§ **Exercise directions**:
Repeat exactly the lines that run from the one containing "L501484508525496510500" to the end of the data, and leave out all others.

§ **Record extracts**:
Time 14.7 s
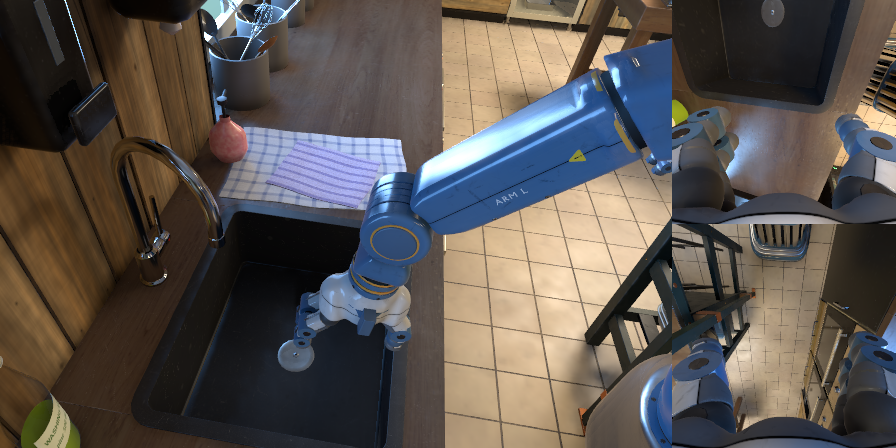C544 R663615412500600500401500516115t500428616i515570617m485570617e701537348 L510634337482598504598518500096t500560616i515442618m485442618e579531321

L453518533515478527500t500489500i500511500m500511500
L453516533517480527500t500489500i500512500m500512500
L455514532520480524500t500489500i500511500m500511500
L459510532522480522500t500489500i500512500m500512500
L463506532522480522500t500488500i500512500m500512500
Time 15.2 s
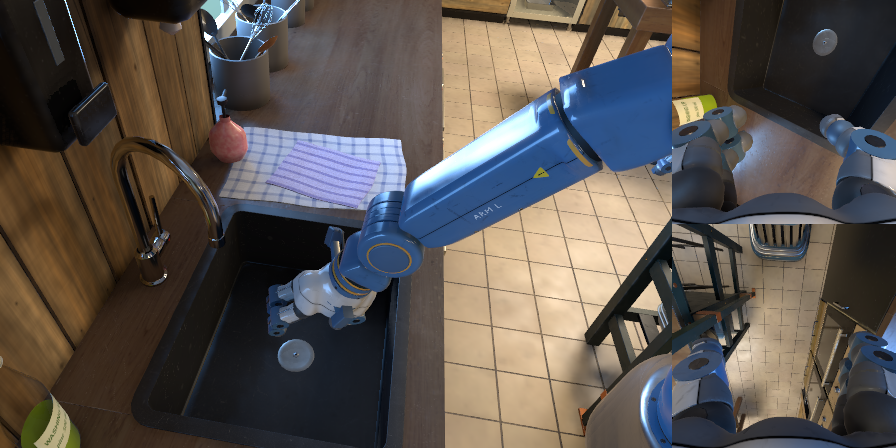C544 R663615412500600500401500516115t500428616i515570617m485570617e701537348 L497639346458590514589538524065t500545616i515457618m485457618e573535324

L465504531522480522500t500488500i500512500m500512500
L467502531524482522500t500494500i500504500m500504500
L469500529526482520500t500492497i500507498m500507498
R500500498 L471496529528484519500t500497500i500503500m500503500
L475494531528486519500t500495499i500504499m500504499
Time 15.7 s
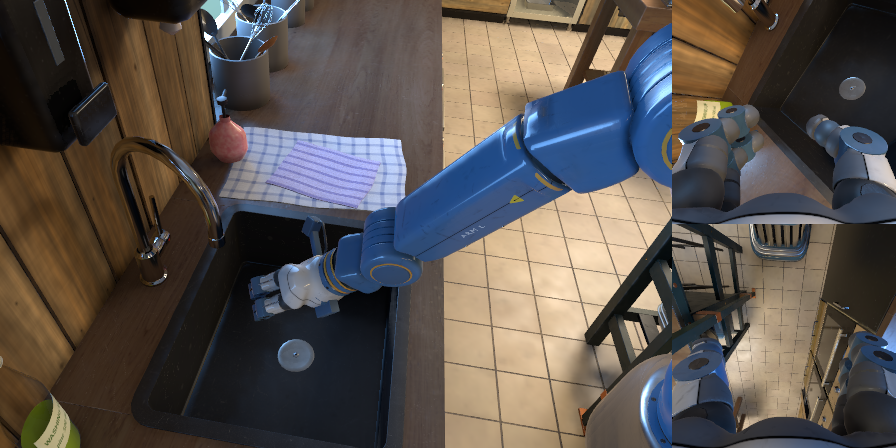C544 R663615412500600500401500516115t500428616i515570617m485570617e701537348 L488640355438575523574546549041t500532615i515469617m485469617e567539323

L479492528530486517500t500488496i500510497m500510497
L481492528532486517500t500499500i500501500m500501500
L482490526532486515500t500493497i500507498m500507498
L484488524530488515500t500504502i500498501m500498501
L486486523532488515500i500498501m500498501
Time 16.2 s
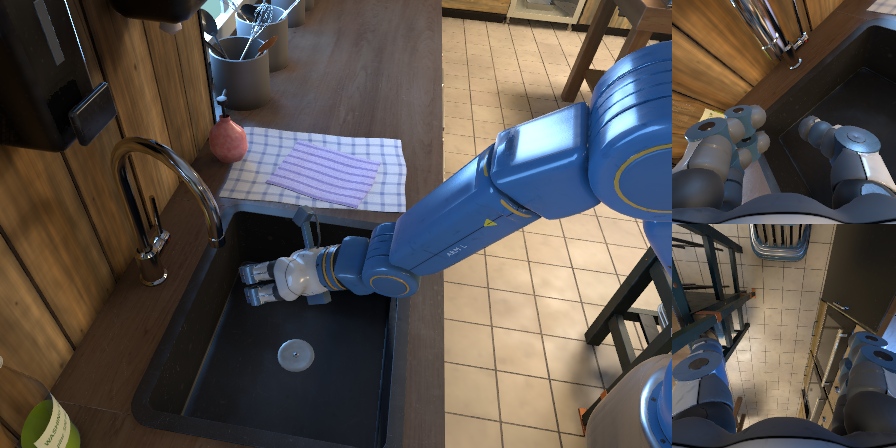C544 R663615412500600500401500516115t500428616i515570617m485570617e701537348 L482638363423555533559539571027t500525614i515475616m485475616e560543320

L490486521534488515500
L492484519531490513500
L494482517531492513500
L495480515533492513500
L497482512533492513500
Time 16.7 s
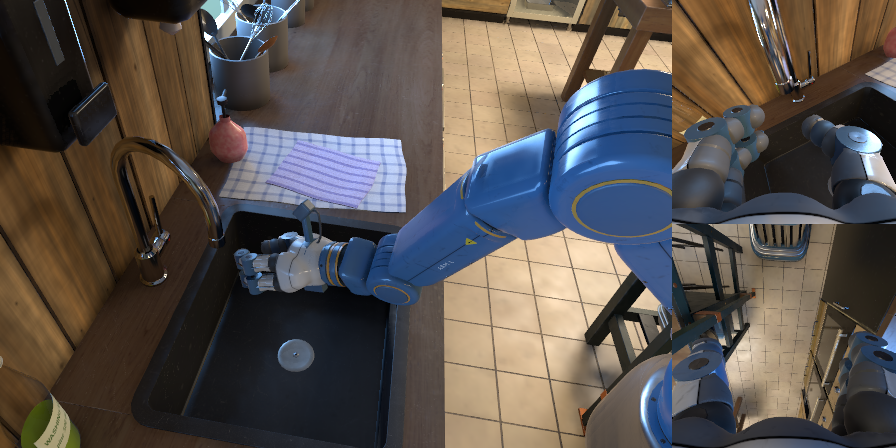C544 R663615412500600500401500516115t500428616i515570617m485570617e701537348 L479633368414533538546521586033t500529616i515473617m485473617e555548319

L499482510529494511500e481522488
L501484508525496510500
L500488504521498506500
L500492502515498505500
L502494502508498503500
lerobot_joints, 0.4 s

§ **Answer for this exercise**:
L501484508525496510500
L500488504521498506500
L500492502515498505500
L502494502508498503500
lerobot_joints, 0.4 s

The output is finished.